Ternyata 32 dibagi 45 itu sama dengan 71%, sedangkan 13 dibagi 45 sama
dengan 29%. Persis sama dengan fakta bahwa luas laut dunia memang sekitar 71%
dan luas daratan hanya 29% dari seluruh permukaan bumi. Sudah saatnya raksasa tidur itu
dibangunkan. Laut Kepri harus menjadi sentra pertumbuhan ekonomi baru, yang
berfungsi sebagai sabuk kesejahteraan sekaligus sebagai sabuk kedaulatan.
Dalam ruang terbatas ini
saya ingin memadatkan problem kelautan Kepri dalam analisis SWOT (Strenght, Weaknesses, Opportunities dan
Threats). Strenght (kekuatan): Di
wilayah pesisir dan laut Kepri terkandung kekayaan alam yang sangat besar dan
beragam, baik berupa SDA terbarukan seperti perikanan, terumbu karang, hutan mangrove, rumput laut, dan produk-produk
bioteknologi, juga terdapat SDA tak terbarukan di antaranya minyak dan gas
bumi, timah, bijih besi, bauksit, dan mineral lainnya.
Juga terdapat energi
kelautan seperti pasang-surut, gelombang, angin, dan ocean thermal energy conversion (OTEC) maupun jasa-jasa lingkungan
kelautan untuk pariwisata bahari, transportasi laut, dan sumber keragaman
hayati serta plasma nutfah.
Weaknesses
(kelemahan):
Kepri
memiliki sejarah bahari yang epik, tentang pertempuran bala tentara hebat,
pintu – pintu niaga dan Lingua Franca yang
bertiup bersama angin laut. Sampai bangsa ini melihat laut sebagai tidak
penting untuk tidak mengatakannya laksana wadah raksasa pembuangan limbah dan
sampah. Kita melupakan jati diri sebagai bangsa serba bahari, wajah kita
dipalingkan untuk mencukupi perburuan rempah – rempah hingga tanam paksa.
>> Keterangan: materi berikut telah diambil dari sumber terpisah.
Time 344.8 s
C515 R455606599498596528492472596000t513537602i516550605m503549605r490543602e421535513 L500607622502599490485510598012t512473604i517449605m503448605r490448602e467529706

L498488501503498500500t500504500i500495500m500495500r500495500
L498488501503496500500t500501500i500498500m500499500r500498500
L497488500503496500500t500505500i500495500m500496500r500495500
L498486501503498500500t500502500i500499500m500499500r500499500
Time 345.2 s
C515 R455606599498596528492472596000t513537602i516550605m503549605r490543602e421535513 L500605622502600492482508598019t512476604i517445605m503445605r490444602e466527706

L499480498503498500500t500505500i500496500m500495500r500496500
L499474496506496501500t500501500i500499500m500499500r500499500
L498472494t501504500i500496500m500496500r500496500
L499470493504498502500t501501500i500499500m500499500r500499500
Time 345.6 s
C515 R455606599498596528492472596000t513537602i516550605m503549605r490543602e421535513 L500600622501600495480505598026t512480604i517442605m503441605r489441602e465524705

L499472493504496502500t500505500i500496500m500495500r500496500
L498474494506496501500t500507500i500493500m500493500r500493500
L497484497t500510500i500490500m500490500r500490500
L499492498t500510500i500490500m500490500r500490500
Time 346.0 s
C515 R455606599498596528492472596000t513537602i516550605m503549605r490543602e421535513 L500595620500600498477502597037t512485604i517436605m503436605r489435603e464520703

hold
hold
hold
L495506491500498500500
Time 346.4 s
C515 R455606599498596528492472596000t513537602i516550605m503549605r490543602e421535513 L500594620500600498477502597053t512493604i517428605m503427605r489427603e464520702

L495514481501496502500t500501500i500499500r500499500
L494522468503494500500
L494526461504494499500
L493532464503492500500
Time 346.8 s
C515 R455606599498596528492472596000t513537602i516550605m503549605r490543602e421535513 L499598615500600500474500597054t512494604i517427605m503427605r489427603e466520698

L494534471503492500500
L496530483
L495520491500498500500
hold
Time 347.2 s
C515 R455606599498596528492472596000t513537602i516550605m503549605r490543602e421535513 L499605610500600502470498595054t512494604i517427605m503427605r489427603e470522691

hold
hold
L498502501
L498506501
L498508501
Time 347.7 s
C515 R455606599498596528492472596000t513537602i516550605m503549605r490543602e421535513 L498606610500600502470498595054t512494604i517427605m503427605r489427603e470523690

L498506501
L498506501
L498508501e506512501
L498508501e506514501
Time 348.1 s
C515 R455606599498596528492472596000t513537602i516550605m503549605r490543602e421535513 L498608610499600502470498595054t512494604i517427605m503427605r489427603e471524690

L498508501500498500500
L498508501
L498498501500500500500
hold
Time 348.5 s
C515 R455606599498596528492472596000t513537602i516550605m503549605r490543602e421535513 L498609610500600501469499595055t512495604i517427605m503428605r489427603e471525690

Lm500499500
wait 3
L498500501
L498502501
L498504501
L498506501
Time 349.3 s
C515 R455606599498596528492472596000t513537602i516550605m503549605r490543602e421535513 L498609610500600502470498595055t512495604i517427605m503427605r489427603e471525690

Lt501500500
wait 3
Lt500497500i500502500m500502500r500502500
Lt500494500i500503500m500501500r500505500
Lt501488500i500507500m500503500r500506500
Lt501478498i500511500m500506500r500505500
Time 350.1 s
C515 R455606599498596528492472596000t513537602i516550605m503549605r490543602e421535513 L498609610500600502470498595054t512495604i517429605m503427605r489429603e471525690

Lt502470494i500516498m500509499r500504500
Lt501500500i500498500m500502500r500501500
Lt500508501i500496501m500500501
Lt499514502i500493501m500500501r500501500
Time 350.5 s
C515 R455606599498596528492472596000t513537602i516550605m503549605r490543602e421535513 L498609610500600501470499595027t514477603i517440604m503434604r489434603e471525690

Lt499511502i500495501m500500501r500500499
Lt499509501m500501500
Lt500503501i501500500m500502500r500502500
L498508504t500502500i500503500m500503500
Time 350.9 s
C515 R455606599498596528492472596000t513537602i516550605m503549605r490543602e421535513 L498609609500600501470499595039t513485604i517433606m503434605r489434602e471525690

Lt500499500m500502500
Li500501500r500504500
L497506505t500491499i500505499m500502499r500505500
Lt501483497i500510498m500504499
Mereka yang kemudian merantau ke ranah Kepulauan Riau dengan membawa kultur
kontinental, - yang sudah pula bertransformasi dari agraris ke industrialis -
membentuk mindset yang tidak klop.
Orientasi Orang Darat ini pula telah bersarang sekian lama di himpunan
birokrasi, sehingga pengambilan keputusan – keputusan pembangunan selalu
berorientasi kontinen.
Contoh utamanya adalah Batam.
Pulau istimewa yang berada tepat di depan hidung Singapura. Batam berkutat
kepada industri manufaktur, peningkatan area komersial, wisata dan galangan
kapal, yang berfokus ke daratan. Bahkan ketika daratan Batam sudah tidak cukup,
luasnya dicukupi dengan menambah enam buah jembatan megah. Bagaimana dengan
laut? Hampir semua potensi jasa kelautan berada dalam genggaman Singapura.
Jangankan berangan – angan menyaingi
Singapura, sebagai komplementer pun kita belum sampai ke tahap meyakinkan. Gara-gara
kekuatan ekonomi, transportasi, dan hankam di laut kita lemah, biaya logistik
Indonesia menjadi yang termahal di dunia, mencapai 26% Produk Domestik Bruto (PDB).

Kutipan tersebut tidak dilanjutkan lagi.